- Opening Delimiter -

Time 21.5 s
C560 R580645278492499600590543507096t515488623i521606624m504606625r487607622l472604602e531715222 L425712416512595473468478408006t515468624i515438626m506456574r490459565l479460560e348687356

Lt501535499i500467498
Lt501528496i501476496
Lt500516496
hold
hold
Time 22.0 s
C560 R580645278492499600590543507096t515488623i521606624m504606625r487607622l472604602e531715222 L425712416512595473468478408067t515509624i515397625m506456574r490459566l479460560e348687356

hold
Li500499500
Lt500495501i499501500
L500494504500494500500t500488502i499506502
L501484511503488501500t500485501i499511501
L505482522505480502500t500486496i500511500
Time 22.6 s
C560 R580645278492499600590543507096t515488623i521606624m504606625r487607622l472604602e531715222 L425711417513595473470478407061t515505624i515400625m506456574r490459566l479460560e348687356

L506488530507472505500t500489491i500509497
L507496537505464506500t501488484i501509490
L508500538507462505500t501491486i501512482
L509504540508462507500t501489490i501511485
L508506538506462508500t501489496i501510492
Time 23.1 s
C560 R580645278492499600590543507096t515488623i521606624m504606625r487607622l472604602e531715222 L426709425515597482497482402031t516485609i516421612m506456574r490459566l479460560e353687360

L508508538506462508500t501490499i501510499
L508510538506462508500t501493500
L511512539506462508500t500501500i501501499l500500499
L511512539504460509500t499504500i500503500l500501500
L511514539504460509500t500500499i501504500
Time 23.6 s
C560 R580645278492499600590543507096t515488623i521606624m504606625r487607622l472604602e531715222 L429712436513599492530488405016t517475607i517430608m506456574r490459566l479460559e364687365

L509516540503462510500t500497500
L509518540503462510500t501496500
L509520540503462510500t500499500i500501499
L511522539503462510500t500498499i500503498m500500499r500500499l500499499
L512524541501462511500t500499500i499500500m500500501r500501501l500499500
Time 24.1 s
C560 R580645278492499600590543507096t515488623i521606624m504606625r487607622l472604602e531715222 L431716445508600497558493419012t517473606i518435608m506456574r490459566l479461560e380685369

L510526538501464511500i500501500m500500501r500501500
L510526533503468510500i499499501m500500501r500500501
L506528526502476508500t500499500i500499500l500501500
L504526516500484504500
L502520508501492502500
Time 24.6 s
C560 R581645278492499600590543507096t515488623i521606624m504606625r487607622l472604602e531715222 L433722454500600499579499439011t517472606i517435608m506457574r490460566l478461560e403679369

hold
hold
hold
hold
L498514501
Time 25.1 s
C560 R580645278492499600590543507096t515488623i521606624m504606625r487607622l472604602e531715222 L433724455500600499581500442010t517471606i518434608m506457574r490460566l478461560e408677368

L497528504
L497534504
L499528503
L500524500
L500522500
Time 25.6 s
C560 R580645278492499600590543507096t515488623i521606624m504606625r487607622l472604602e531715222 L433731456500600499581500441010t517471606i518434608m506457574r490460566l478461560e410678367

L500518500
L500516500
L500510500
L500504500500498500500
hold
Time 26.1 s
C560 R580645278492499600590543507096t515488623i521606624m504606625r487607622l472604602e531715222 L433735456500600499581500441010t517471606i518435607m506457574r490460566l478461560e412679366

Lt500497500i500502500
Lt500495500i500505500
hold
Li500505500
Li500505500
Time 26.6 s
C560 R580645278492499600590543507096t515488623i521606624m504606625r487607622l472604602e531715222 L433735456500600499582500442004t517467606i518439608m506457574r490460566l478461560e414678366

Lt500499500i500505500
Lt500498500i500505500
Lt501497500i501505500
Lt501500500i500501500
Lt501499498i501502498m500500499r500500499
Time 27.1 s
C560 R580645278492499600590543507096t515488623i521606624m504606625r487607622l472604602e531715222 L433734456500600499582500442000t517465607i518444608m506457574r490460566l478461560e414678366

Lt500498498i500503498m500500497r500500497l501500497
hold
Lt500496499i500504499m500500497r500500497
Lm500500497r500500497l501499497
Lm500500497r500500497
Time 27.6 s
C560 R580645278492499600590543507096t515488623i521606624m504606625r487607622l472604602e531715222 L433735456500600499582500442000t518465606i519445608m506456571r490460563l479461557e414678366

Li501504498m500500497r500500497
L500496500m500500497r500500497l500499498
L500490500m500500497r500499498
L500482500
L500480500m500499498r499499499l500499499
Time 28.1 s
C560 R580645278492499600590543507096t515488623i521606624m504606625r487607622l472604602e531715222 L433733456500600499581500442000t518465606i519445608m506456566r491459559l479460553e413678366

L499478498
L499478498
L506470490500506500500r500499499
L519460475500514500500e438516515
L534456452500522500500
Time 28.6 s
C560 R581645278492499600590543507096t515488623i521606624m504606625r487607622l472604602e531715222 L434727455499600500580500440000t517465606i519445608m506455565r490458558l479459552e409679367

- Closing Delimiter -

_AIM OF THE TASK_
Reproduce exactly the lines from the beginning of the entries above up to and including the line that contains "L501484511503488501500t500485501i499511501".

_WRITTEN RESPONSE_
Time 21.5 s
C560 R580645278492499600590543507096t515488623i521606624m504606625r487607622l472604602e531715222 L425712416512595473468478408006t515468624i515438626m506456574r490459565l479460560e348687356

Lt501535499i500467498
Lt501528496i501476496
Lt500516496
hold
hold
Time 22.0 s
C560 R580645278492499600590543507096t515488623i521606624m504606625r487607622l472604602e531715222 L425712416512595473468478408067t515509624i515397625m506456574r490459566l479460560e348687356

hold
Li500499500
Lt500495501i499501500
L500494504500494500500t500488502i499506502
L501484511503488501500t500485501i499511501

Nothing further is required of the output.